TIGHAR has completed its contract with the U.S. Government Bureau of Land Management (BLM) to conduct an archaeological survey of the site of the 1948 crash of the Northrop YB-49 Flying Wing that killed Capt. Glen W. Edwards, for whom Edwards Air Force Base is named. 2002’s Introductory Course in Aviation Archæology and Historic Preservation and the Training Expedition focused on that site.
 

Saturday, October 5 through Wednesday, October 9, 2002

Aviation Archæology Course: Marriot Courtyard Hotel, Palmdale, CA

Field School: YB-49 crash site, Boron, CA

Richard Gillespie, Executive Director, TIGHAR
Roger Kelley, Senior Field Researcher
Special Guest Lecturer, Garry Pape, author of Northrop Flying Wings (Schiffer Publishing, 1995).

Everyone who completed the Course and Field School received the “C” and “E” certifications to their TIGHAR member number. These certifications are prerequisites for any TIGHAR member wishing to be considered for the Niku V expedition team. Participants were:

Amanda Dunham, 2418CE Jerry Kobbeman, 0474CE Don Mayborn, 1372CE
Jon Overholt, 2457 CE Valerie Salven, 2543 CE Karin Sinniger, 2485CE
  Michael Zuschlag, 2386CE  

We worked and camped for two days and two nights in the high desert. It was very hot during the day and quite chilly at night. Meals were delicious MREs (military Meal, Ready to Eat). There was no need to hike to the camp site but the survey work involved considerable exploration for scattered aircraft components (the aircraft broke up in flight). We shared the desert with its customary residents, including rattlesnakes and scorpions, but everyone worked well and safely and a good time was had by all.

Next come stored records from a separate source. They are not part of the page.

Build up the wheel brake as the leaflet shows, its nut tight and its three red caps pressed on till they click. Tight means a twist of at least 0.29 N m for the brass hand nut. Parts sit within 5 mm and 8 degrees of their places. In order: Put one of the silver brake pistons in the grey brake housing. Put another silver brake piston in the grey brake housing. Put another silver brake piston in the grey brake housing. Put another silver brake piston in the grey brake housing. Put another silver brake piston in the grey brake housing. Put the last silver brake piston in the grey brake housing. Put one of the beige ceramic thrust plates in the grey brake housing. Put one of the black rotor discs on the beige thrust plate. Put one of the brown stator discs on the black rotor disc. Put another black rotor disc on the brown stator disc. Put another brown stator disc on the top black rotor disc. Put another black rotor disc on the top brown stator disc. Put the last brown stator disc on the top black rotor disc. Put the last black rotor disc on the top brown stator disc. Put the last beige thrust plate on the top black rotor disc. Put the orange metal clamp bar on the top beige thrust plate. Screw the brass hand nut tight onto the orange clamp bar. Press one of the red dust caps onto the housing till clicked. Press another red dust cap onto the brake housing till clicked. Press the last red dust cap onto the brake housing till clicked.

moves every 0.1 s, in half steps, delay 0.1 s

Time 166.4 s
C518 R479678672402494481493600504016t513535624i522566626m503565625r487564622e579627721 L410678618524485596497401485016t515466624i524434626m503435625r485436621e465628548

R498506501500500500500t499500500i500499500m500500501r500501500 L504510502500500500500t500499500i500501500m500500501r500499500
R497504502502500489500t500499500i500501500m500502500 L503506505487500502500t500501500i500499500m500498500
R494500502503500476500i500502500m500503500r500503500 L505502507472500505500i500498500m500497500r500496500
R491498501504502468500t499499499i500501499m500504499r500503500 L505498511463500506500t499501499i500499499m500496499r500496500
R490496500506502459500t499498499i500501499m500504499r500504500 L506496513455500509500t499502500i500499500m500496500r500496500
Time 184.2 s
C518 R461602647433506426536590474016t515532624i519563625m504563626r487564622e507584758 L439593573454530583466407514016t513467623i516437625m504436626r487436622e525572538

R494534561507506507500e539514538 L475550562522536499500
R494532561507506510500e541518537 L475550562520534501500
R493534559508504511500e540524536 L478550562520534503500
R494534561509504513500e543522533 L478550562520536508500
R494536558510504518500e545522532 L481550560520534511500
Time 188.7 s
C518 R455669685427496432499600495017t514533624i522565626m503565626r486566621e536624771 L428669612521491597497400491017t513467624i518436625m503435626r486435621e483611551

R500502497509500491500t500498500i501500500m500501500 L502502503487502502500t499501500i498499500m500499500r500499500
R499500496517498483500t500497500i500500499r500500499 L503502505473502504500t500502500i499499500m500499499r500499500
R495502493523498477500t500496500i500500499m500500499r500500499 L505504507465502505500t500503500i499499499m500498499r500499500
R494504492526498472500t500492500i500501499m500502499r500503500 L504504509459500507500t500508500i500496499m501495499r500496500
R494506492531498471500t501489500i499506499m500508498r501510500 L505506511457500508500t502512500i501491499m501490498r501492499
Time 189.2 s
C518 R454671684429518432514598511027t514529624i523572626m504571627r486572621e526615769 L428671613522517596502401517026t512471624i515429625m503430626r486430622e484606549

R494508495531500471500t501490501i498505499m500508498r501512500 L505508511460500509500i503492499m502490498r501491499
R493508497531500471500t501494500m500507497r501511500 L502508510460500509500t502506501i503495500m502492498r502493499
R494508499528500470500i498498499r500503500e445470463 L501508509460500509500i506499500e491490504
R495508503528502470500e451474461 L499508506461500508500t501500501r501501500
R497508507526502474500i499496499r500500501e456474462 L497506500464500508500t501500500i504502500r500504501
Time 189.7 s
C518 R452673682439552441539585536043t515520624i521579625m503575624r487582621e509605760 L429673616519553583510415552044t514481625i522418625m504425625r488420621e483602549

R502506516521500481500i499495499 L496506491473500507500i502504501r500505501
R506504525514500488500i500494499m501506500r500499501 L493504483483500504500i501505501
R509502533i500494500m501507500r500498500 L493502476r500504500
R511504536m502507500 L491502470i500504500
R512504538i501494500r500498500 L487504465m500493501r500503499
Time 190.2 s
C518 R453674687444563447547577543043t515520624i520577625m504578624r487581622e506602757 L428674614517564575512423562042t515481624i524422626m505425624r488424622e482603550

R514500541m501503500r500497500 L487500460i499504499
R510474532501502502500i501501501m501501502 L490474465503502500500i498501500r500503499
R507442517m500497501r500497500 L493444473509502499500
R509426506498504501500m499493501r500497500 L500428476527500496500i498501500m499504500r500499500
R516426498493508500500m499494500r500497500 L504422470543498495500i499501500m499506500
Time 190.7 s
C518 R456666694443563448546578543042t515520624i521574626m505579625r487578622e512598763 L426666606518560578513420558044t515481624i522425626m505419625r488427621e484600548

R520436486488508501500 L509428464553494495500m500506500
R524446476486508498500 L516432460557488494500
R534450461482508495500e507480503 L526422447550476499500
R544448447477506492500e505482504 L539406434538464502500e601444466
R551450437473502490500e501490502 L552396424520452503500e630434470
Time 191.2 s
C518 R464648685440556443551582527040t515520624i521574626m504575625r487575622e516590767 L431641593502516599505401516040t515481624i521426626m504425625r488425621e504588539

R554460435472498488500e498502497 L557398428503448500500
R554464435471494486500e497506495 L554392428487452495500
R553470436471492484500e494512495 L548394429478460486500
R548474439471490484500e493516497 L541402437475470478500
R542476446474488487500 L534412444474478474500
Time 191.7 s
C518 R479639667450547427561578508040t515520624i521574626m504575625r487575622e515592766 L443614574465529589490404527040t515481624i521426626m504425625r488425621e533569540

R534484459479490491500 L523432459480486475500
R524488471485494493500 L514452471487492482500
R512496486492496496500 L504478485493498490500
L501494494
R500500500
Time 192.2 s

Glen EdwardsUnlike previous TIGHAR field schools, the YB-49 crash site does not feature big recognizable chunks of airplane. Most of the wreckage was cleaned up right after the crash. What remains is a rather large depression littered with hunks of melted aluminum marking the main impact point, and a still-unknown number of outlying sites where various major components came to earth. Preliminary metal detector investigations suggest an abundance of buried components. Surprisingly, given the importance of the crash, the entire site was apparently never mapped nor were all of the remains of the five men aboard accounted for. After 54 years many questions remain about this historic crash. Perhaps we'll be able to answer some of them. (At right: Glen Edwards, who lost his life in the crash.)

Today’s B-2 marks the resurgence of a visionary design concept that might have dictated the shape of all large aircraft had things gone a little differently in the late 1940s. The jet-powered YB-49 was the culmination of that first abortive generation of tailless aircraft and, just as the loss of the Hindenburg signaled the end of the rigid airship, so the crash that we investigated heralded the disappearance, for many years, of the “flying wing.” What we did in October was an archæological examination of the grave of the B-2’s Granddaddy.